Why such a big settlement?
Just like most of the settlements before it, this one stems from poor handling of bad mortgages. Specifically, the Justice Department says mortgage-backed securities sold by the bank were of much worse quality than they led investors to believe.
At least $5 billion of the expected settlement is expected to be earmarked for consumer relief, and will go toward helping struggling homeowners reduce the principal and/or monthly payment amounts of unaffordable mortgages.
It's better than it could be
The first reason the $12 billion figure could be good news for the bank is because it's less than the Justice Department was originally seeking.
It was reported the original figure was $20 billion, which included the $6.3 million cash portion of the settlement with the FHFA that has since been settled. Still, after subtracting that amount from the total, the early estimates were still calling for a settlement of nearly $14 billion.

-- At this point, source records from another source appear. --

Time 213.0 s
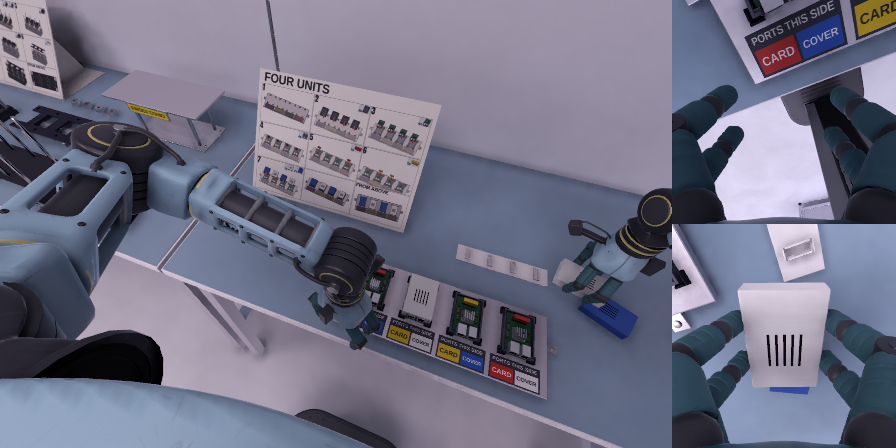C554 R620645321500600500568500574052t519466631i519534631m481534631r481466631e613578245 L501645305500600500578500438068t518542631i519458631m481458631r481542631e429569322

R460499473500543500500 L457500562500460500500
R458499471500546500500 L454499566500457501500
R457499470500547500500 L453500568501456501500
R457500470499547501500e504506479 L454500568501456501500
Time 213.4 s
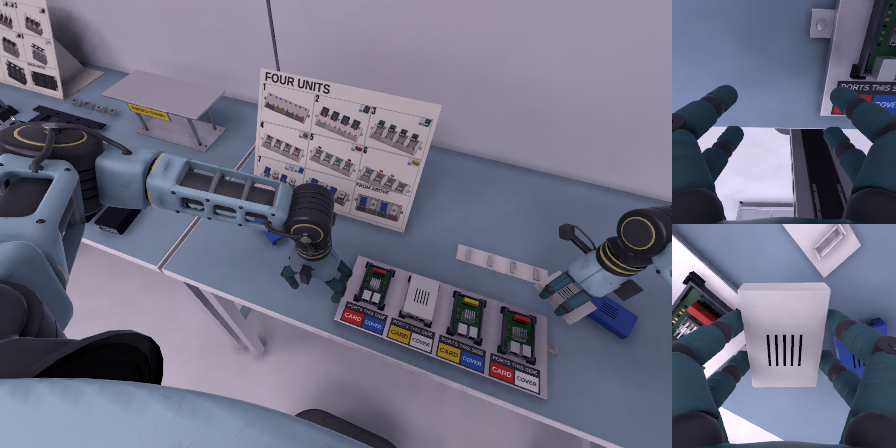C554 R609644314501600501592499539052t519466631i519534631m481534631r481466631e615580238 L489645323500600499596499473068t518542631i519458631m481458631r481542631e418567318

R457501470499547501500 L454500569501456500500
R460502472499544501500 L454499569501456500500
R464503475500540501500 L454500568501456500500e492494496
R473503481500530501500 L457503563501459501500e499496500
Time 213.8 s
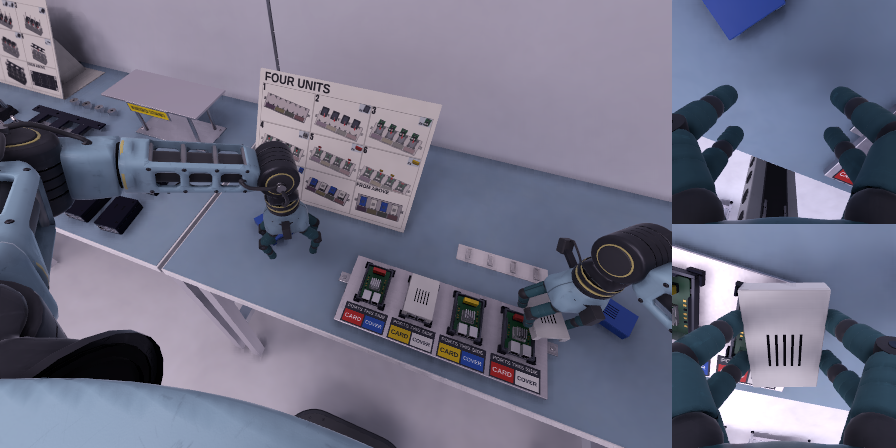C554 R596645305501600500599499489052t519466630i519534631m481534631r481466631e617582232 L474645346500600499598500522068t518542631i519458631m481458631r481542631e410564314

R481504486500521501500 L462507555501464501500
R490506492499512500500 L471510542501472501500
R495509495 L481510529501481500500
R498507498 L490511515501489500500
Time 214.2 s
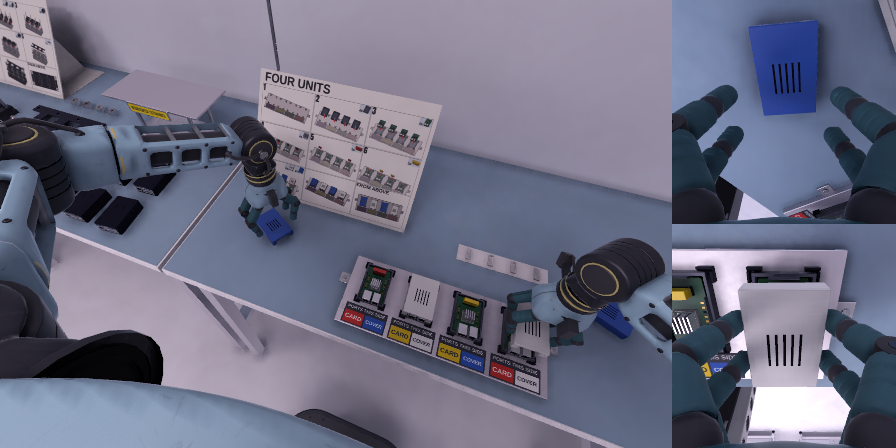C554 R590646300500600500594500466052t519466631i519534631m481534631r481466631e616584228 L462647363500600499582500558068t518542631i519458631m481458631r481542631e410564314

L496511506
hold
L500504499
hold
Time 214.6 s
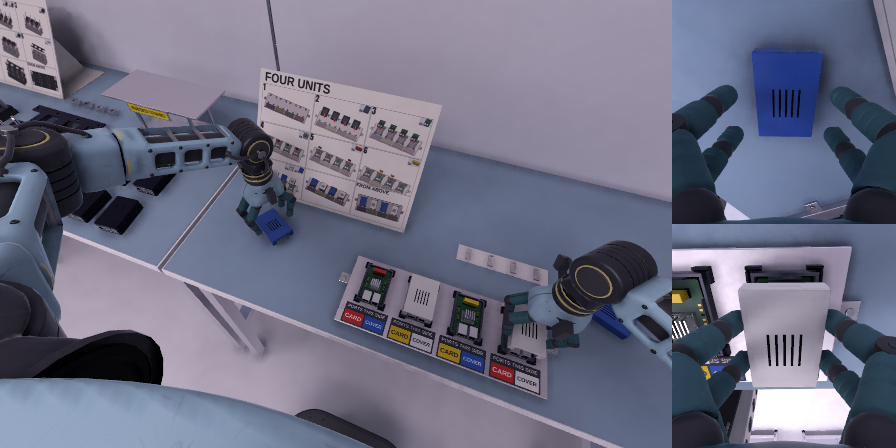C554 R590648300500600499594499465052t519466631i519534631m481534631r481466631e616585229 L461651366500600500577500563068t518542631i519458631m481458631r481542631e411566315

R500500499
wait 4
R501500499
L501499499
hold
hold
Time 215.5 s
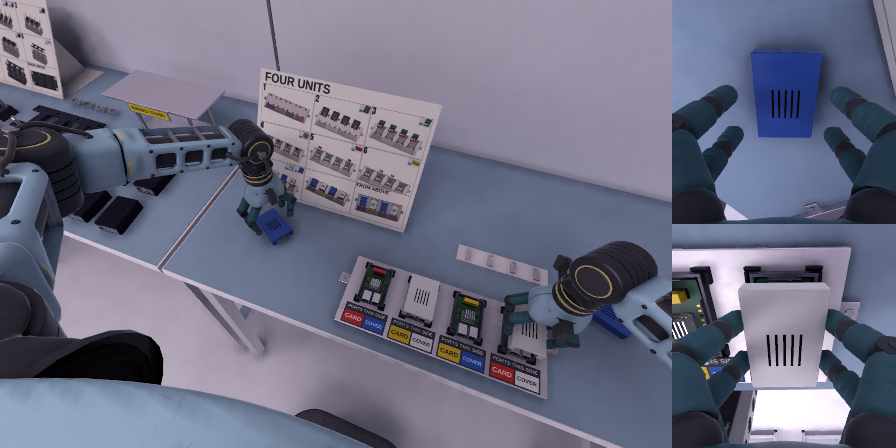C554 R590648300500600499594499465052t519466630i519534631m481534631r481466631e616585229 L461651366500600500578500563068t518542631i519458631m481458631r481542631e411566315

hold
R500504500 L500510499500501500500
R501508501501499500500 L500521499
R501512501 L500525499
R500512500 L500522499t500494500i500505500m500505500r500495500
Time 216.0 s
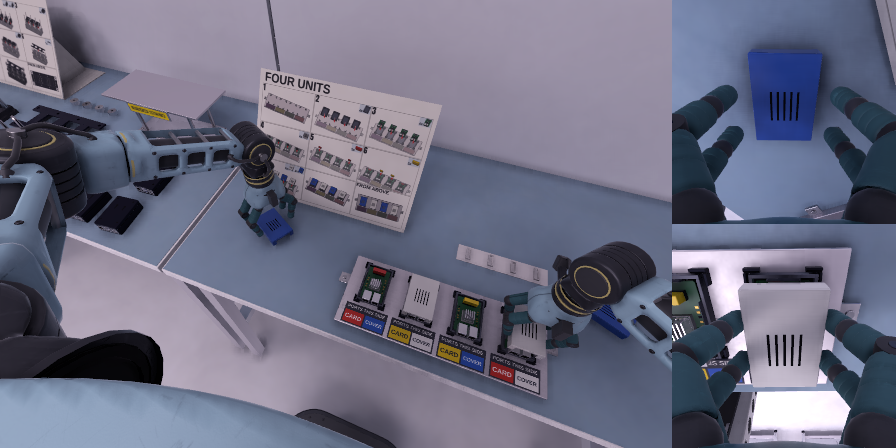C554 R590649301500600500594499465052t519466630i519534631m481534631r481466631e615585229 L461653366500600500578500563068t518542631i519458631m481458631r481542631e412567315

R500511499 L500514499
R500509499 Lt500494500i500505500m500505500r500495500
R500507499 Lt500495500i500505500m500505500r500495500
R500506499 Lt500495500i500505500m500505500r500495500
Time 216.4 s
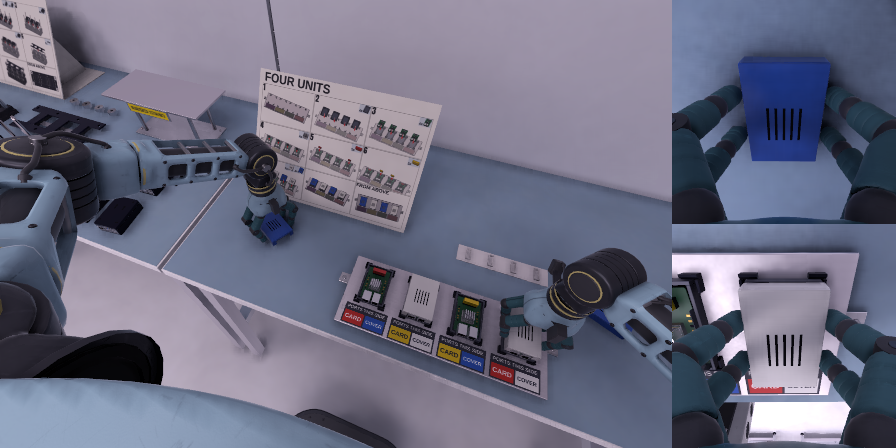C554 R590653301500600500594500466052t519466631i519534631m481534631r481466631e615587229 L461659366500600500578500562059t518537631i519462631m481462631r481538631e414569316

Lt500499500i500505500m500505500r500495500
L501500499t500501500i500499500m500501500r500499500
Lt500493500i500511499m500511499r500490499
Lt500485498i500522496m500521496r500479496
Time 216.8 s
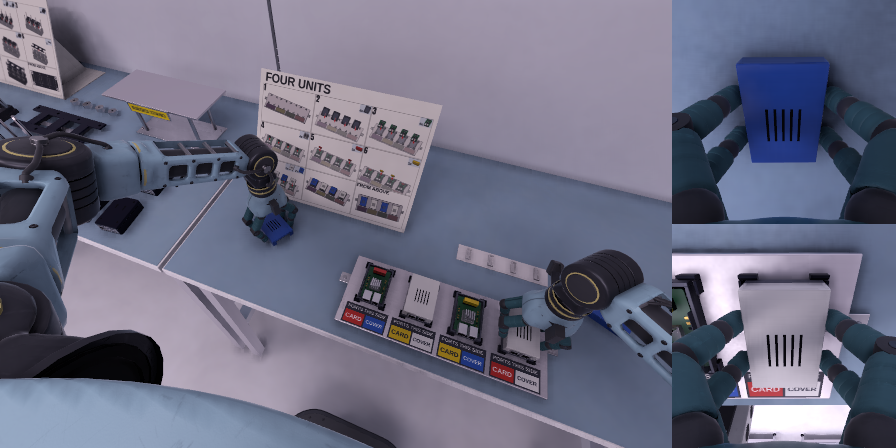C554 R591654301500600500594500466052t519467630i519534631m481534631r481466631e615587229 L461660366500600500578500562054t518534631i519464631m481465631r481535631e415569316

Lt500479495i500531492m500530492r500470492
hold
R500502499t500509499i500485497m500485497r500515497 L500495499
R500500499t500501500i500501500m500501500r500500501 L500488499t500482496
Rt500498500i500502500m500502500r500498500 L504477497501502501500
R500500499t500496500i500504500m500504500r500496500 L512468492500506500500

Banks generally have reserves set aside to deal with worst-case-scenario settlements, so the reduced figure might mean Bank of America has billions more in reserves than they'll actually have to pay out.
The end of an era
Earlier this week, CEO Brian Moynihan said the Justice Department settlement is the last big settlement left over from the financial crisis. There are still a bunch of relatively small legal issues to work out, but as far as the high-dollar legal bills are concerned, this is it.
Since the settlements began in 2011, Bank of America has paid out more than $60 billion in settlements, legal fees, and to rebuy bad mortgages it sold.
Shares are trading at a very low valuation relative to historic levels, and a lot of the reason for this has to do with uncertainty surrounding both legal issues and the bank's capital plan.
As far as the capital plan is concerned, there is no reason to think the recently resubmitted version won't be approved.
The $4 billion accounting error which caused Bank of America to withdraw their original capital plan caused hardly any change in the reported capital ratios. Additionally, the bank is playing it safe by asking for less than the $4 billion in buybacks and 400% dividend increase than the first plan requested.
The financial crisis and its after-effects represent a period of time shareholders will be glad to put in the rearview mirror. The bank's retail business is growing, capital levels are fine, and there is a high probability dividends will increase once Bank of America's new capital plan makes its way through the review process.
Once the financial crisis issues are truly in the past, more of the market's focus will shift to what really matters: the banking business. Once this happens, Bank of America's shares won't be cheap forever.